Distance Between Two Clusters
- Center of Gravity: Distance between centroids.
- Average Link: Average distance between all pairs of points.
- Single Link: Distance between the two closest points.
- Complete Link: Distance between the furthest points.
Dendrogram
A tree diagram illustrating the arrangement of clusters.
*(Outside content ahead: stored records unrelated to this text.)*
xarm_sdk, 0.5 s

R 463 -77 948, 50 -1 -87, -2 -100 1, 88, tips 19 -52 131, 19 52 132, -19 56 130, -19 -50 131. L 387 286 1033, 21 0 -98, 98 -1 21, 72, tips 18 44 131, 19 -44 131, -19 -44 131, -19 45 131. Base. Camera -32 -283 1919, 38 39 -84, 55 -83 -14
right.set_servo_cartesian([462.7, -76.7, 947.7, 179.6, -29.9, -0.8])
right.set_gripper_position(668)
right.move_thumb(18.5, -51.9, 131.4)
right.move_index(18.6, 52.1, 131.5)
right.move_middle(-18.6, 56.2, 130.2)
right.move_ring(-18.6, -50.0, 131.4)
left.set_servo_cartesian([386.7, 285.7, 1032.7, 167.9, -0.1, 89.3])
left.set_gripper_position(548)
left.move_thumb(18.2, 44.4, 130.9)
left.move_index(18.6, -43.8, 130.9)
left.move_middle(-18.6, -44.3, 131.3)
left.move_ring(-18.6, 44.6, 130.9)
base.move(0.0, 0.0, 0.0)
Hierarchical Agglomerative Clustering (HAC)
- Starts with unclustered data and forms larger clusters.
- Results in a hierarchy of clusters (dendrogram).
HAC Procedure
- Place each document in its own cluster.
- Compute pairwise document similarity.
- Form a new cluster by combining the most similar pair.
- Update the similarity matrix.
- Repeat until one cluster is left.
General HAC Algorithm and Complexity
- Compute similarity between all pairs of documents.
- Do N – 1 times
- Find closest pair of documents/clusters to merge.
- Update similarity of all documents/clusters to new cluster.
Divisive Clustering Algorithm
- Start with all documents in one cluster.
- Split the cluster using a partitioning algorithm (e.g., k-means).
- Apply recursively until each document is in its own cluster.
How to Label Clusters
- Show titles of typical documents.
- Show words/phrases prominent in the cluster.